This puzzle cannot be explained by defect-free polar catastrophe model3,4 or interfacial charge-leaking model37, since both predict zero interfacial charge for nLAO<Lc and an interfacial charge density much higher than the measured 2DEG density for nLAO≥Lc (Supplementary Fig. 1). The possibility of ‘multiple carrier types’ at defect-free interfaces (that is, those electrons occupying interfacial dxy sub-band and those occupying dxz/dyz sub-bands contribute differently in transport) has also been suggested to explain the measured 2DEG density above the Lc (refs 56, 57, 58, 59). However, this scenario could not explain the total 0.5e S2D−1 interface charge that is independent of nLAO. Moreover, it is also difficult to explain why a full carrier density of 0.5e S2D−1 has been observed at GdTiO3/SrTiO3 interfaces (where the same multiple carrier types exist)60.
The 2DEG density is controlled by the concentration of immobile acceptor defects that can trap itinerant electrons. Within the emerging defect picture, the total interfacial charge is always ~0.5e S2D−1, which corresponds to the (almost) complete polar field cancellation. In the SrTiO3 side (where the 2DEG is located), there are mainly three types of acceptor defects, namely, AlTi, VSr and VTi. At equilibrium EF, Fig. 2a,b shows that these acceptor defects all prefer to stay in negative charge states, that is, AlTi1−, VSr2− and VTi4−. (In other defect charge states, these defects have much higher ΔH and are not shown in Fig. 2a,b.). This means that once these defects form they will trap free electrons from the system and get negatively charged. Among these acceptor defects, the AlTi1− acceptors have the lowest ΔH and thus they the most potent electron-trapping agents. For nLAO<Lc, the AlTi defects resulting from Ti⇔Al exchange trap all free electrons transferred from TiAl(S) defects, and hence no free carrier can occur. For nLAO≥Lc, the ΔH of [TiAl+AlTi] pair changes from negative to positive because of VO(S) (Fig. 4b), meaning that the concentration of AlTi defect resulting from Ti⇔Al exchange is reduced, compared with that formed below the Lc. Therefore, the AlTi defect concentration is not sufficient to trap all 0.5e S2D−1 electrons transferred from VO(S). Therefore, only a small fraction of 0.5e S2D−1 can contribute to interface 2DEG.

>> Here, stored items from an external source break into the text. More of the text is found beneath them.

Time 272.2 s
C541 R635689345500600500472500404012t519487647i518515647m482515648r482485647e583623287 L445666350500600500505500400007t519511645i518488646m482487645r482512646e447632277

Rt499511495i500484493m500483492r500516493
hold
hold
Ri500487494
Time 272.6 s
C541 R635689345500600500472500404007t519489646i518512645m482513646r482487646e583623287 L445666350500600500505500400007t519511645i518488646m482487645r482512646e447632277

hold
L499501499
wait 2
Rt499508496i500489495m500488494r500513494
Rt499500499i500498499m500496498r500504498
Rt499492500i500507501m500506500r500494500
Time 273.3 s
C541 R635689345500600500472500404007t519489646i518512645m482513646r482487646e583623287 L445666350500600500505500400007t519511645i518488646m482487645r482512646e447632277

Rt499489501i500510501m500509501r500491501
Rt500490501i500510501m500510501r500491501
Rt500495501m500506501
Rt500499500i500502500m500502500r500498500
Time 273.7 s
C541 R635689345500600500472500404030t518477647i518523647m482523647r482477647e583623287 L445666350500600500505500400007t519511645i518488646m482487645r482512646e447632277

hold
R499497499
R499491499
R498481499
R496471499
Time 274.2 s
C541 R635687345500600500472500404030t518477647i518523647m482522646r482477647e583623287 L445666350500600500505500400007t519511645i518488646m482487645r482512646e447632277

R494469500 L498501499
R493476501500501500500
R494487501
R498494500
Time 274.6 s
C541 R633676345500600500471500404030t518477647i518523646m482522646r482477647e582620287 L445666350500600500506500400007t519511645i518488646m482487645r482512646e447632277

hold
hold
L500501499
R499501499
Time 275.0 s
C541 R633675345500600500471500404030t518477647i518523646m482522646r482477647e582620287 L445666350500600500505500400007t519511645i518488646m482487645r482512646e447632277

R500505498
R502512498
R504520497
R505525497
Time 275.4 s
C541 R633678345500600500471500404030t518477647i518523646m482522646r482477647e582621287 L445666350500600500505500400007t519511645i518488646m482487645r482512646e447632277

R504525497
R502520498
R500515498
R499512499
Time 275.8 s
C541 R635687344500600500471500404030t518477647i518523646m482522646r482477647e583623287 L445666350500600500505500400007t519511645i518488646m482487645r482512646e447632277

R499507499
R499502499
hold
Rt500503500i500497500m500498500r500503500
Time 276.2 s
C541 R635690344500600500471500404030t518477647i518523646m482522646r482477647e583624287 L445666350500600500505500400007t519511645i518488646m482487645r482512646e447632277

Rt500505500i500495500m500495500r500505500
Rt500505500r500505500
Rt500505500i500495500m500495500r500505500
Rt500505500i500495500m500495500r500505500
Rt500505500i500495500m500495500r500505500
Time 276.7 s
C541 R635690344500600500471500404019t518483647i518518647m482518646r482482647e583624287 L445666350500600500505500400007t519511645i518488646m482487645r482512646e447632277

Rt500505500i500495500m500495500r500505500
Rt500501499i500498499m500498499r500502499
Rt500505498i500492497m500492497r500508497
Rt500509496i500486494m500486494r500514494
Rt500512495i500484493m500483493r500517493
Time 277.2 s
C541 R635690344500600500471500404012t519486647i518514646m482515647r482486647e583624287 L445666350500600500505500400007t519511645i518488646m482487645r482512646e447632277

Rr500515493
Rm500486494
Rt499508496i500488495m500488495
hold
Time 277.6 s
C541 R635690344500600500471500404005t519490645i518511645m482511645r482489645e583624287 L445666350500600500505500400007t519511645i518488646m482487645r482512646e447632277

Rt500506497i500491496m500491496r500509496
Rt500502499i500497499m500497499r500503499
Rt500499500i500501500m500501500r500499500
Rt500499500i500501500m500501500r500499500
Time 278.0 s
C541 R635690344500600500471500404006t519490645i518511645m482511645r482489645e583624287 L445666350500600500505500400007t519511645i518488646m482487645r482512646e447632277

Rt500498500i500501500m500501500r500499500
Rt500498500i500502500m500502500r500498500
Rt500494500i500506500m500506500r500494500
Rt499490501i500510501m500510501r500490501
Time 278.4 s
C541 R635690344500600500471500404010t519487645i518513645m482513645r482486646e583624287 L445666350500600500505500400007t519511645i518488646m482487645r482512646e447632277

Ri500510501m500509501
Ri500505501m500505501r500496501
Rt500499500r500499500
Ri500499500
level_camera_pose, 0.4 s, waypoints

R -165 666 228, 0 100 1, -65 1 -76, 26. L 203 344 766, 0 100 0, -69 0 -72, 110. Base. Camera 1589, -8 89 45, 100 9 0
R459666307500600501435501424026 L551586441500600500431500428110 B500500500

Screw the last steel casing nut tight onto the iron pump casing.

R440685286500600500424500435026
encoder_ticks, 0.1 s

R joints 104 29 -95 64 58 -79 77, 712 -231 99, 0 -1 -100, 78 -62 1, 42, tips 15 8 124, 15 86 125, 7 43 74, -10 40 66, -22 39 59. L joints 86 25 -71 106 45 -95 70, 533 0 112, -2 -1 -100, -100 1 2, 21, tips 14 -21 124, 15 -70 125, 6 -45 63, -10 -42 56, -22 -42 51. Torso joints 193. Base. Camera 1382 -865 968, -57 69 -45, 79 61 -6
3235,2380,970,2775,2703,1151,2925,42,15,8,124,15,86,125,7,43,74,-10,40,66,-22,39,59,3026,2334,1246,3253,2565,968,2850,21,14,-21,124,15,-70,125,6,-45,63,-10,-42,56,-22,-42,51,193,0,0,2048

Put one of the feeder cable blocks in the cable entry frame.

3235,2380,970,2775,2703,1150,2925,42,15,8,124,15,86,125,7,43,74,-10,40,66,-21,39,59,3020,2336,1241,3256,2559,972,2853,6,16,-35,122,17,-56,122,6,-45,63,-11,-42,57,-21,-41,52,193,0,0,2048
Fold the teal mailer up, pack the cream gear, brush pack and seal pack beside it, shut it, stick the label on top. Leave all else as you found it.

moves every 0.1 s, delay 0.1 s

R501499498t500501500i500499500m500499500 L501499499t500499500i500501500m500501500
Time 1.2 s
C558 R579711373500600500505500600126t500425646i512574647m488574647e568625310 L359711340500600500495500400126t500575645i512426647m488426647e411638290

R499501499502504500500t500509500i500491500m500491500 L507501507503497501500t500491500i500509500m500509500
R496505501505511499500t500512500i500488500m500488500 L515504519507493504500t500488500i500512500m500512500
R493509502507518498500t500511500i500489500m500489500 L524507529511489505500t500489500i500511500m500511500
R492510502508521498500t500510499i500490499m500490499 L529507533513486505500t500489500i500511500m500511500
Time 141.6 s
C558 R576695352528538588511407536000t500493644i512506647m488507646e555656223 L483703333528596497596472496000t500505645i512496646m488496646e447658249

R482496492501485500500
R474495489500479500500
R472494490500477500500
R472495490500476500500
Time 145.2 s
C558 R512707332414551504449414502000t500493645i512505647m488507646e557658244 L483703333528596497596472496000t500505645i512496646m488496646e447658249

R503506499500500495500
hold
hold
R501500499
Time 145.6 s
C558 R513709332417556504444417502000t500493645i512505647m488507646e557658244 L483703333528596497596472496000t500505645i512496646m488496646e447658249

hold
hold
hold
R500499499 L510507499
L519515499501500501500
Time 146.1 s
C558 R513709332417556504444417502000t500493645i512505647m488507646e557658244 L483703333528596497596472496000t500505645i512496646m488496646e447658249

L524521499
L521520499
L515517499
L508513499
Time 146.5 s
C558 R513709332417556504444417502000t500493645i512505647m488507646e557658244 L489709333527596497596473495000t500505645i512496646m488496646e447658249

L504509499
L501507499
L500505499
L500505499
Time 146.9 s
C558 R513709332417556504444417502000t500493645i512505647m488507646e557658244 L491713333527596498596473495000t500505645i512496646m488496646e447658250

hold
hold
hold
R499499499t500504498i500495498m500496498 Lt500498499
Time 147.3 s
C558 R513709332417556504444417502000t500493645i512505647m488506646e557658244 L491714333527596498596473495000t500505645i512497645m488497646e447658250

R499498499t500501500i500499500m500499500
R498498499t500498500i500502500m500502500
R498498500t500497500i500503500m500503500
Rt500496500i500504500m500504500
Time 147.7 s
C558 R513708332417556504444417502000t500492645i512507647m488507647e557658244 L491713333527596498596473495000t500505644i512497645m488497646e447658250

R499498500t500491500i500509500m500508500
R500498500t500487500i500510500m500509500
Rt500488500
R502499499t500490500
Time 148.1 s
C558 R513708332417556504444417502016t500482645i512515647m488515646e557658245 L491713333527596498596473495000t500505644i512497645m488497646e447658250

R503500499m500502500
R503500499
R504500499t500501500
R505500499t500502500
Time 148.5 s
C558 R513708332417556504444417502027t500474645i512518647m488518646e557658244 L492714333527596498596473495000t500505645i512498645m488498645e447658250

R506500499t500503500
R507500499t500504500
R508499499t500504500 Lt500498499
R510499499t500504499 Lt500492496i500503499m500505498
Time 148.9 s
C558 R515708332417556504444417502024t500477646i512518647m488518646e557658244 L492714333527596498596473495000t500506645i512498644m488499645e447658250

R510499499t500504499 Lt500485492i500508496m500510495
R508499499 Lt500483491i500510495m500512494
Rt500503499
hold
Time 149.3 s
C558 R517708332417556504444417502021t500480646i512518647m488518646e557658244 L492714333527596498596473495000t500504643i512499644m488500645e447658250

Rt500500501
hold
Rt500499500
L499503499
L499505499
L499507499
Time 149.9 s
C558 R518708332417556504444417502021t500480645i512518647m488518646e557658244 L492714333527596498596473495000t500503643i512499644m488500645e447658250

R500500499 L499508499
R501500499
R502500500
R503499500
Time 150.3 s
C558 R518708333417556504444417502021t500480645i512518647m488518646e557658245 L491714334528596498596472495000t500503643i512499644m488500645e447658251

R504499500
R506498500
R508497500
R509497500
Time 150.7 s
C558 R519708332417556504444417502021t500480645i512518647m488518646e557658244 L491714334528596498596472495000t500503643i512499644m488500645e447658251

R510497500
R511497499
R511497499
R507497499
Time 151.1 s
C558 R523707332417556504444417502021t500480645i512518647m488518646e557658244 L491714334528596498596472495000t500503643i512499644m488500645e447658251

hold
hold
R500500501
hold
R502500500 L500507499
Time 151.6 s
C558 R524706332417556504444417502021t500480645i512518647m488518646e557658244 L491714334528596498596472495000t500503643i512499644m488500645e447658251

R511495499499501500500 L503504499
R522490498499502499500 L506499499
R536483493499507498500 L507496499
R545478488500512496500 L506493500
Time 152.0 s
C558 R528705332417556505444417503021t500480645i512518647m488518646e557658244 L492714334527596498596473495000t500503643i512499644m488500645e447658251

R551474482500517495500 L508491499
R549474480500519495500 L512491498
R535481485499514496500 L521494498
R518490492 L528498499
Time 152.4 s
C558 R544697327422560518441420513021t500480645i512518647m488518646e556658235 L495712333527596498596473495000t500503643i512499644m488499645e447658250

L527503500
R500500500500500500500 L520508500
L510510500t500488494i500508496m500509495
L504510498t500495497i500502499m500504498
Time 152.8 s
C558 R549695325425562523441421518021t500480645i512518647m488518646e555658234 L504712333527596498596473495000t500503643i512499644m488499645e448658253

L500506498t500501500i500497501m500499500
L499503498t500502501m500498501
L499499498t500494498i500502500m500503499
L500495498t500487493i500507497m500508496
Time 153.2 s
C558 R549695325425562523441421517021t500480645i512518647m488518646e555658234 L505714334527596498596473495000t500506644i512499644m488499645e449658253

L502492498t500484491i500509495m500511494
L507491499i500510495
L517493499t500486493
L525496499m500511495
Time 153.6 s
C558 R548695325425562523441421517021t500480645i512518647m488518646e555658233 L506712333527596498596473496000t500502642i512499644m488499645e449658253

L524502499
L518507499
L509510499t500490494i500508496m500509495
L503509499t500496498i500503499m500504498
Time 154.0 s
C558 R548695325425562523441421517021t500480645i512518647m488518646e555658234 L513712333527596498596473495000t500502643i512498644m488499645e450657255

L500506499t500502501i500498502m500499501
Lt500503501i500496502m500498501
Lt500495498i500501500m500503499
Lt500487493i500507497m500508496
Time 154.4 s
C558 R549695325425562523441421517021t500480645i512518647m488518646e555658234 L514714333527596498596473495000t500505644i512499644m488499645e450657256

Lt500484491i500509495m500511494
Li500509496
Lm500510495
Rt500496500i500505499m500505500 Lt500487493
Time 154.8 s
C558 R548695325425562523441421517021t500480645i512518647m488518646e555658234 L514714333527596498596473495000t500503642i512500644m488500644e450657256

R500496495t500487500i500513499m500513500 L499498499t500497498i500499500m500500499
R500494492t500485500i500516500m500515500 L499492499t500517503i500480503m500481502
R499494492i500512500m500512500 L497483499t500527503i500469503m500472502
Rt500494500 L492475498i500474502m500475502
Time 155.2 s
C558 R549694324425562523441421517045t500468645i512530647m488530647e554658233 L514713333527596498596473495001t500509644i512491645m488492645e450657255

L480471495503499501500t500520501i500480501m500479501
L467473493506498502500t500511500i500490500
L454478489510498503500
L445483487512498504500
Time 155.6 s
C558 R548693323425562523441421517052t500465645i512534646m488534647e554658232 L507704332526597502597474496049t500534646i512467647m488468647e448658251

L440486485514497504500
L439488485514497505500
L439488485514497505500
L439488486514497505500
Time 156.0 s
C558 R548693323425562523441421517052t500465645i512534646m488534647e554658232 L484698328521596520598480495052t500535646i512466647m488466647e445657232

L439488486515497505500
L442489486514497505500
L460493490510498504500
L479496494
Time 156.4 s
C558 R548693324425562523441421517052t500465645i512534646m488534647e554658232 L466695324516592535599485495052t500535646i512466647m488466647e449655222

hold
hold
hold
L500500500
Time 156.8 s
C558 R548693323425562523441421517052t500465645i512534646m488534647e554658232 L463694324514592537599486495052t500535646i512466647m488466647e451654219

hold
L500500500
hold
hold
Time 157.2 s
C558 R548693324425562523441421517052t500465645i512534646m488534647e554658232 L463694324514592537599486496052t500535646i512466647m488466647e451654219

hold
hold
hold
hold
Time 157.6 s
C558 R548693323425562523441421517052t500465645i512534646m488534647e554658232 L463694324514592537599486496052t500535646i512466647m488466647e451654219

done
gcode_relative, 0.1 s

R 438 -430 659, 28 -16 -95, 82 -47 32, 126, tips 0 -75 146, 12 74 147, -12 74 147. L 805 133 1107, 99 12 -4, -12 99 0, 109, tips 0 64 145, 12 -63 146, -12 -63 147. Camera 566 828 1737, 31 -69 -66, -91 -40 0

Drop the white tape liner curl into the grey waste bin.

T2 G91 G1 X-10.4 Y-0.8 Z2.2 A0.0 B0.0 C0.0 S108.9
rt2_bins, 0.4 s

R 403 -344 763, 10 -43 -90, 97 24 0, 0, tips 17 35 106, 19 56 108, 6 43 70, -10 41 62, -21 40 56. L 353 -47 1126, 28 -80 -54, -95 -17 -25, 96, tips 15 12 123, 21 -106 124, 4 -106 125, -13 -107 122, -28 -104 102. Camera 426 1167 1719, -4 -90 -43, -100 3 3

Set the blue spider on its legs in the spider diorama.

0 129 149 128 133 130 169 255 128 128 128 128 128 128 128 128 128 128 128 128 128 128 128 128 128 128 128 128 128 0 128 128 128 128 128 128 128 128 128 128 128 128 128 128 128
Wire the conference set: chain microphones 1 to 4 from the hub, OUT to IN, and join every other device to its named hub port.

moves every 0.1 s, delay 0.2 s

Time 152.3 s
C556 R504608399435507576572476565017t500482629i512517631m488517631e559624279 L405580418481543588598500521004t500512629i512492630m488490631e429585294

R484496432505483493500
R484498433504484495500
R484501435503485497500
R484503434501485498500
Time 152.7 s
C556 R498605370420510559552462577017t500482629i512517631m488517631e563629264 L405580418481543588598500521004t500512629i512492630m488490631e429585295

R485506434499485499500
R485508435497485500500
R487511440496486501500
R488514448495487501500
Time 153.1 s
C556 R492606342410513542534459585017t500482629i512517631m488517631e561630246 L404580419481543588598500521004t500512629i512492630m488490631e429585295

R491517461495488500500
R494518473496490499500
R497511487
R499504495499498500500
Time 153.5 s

The recently observed LaAlO3 cation-stoichiometry effect on 2DEG formation43 may also be understood within the above picture. For Al-rich LaAlO3 film, where both A-site and B-site sublattices are fully occupied (hence having no cation vacancies), the AlTi antisites are the only electron-trapping defects and the incomplete trapping of 0.5e S2D−1 interface charge by AlTi defects leads to interface conductivity. However, for La-rich LaAlO3 film, where B-site sublattice is not fully occupied, the cation vacancies (VTi and VAl) also become the main electron-trapping agents, in addition to AlTi(I). Although the concentration of AlTi is reduced, each cation vacancy induced in the La-rich film traps more electrons than an AlTi. The insulating character can thus be then attributed to the complete interfacial electron trapping by both interfacial cation vacancies and AlTi (I).
The picture of AlTi(I) as the main electron-trapping agent may be extended to SrTiO3/GdTiO3 interfaces. The observed full carrier density of 0.5e S2D−1 there60 can be ascribed to the fact that both SrTiO3 and GdTiO3 have the same Ti atom at B-site sublattice and thus have no AlTi-like antisite defects at the interface.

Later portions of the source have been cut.